Three handwriting experts have determined a key document in the reopened case of convicted murderer Joshua C. Kezer was indeed written and signed by former Scott City officer Bobby Wooten.
The document is at the center of an investigation that has called into question the conviction of Kezer, who was blamed for the 1992 murder of Angela Mischelle Lawless based on testimony of inmates who later recanted their stories.
The report has surfaced as a key issue in the wrongful conviction suit attorney Charlie Weiss filed on behalf of Kezer because it casts doubt on the credibility of a witness who placed Kezer near the crime scene and may not have been disclosed to the defense before trial.
The attorney general's office questioned the authenticity of Wooten's signature on the report after Wooten told their investigator he did not believe he'd signed the document.
The results of the handwriting analysis performed on the document were announced by state's attorney Michael Spillane at a case review Tuesday in Cole County Circuit Court, Weiss said.
Scott County Sheriff Rick Walter wasn't surprised. "We knew what we had, we knew we had an original document," Walter said.
Walter's investigator said he found the report in a box at the Scott County Sheriff's Department when he reopened the case in 2006. The report, he said, was clipped inside a notebook belonging to one of the deputies who worked on the original investigation.
Trial attorneys for Kezer said they had never seen the report, and that it could have affected the outcome of the case.

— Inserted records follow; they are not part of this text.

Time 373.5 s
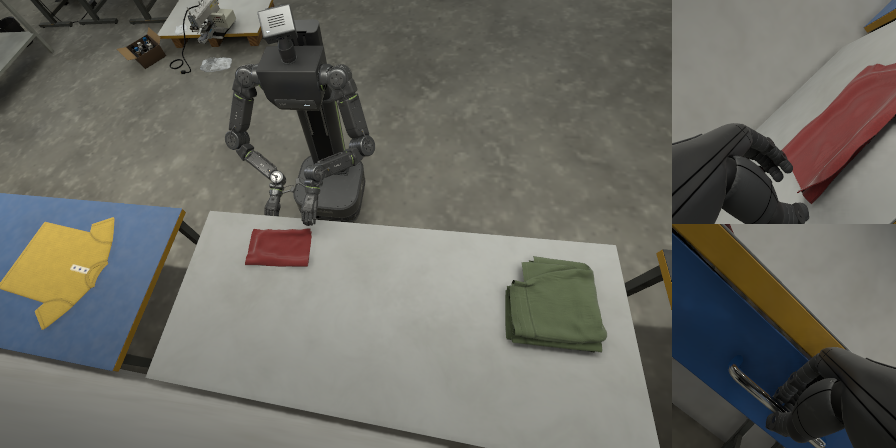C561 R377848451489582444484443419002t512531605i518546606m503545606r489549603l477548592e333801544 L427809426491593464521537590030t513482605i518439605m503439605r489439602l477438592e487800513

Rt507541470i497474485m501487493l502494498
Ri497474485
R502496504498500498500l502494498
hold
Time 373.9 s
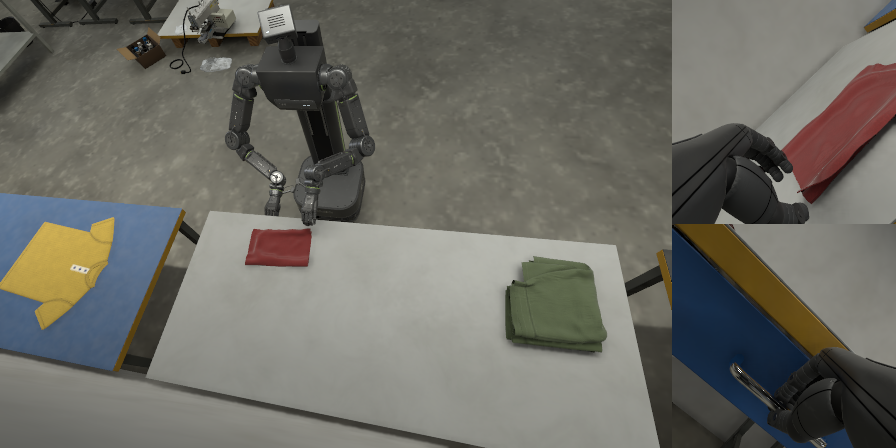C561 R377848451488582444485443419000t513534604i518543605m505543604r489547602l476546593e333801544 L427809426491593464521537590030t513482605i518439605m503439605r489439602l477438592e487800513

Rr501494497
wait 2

Wooten at first told Walter he remembered turning the report over to Scott County investigators and signed a statement for Weiss acknowledging it was his signature.

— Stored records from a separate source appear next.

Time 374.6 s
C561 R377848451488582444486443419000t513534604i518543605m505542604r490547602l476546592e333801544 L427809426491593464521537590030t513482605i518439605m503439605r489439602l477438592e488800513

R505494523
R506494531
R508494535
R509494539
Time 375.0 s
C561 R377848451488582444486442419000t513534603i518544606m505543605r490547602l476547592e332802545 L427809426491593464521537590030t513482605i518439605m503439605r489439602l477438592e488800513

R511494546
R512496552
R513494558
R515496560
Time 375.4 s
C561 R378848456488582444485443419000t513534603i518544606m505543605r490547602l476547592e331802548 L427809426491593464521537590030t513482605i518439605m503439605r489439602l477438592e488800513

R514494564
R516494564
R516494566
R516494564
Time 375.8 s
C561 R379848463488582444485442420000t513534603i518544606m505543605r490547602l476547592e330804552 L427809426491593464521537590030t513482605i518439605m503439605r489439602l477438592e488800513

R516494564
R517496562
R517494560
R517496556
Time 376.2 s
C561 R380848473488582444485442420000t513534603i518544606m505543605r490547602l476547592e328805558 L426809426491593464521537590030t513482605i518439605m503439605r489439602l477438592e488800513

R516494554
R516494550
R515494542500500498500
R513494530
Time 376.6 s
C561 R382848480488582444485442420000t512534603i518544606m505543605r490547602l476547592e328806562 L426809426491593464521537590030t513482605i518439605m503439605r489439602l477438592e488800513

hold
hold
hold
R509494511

Cole County Circuit Judge Richard G. Callahan also agreed Tuesday to accept an amended motion requesting that bullets in the homicide case be compared with those in a New Madrid County capital murder case.
When the state argued that it hesitated to break the chain of custody in a death-penalty case by releasing the bullets to Scott County, the parties agreed that Walter could bring an expert to highway patrol headquarters to examine the bullets for comparison purposes.
A hearing still has not been set in the case, but Weiss said he's fairly confident they will get one.
Callahan asked both attorneys to meet at 1 p.m. Aug. 4 to discuss the case at length.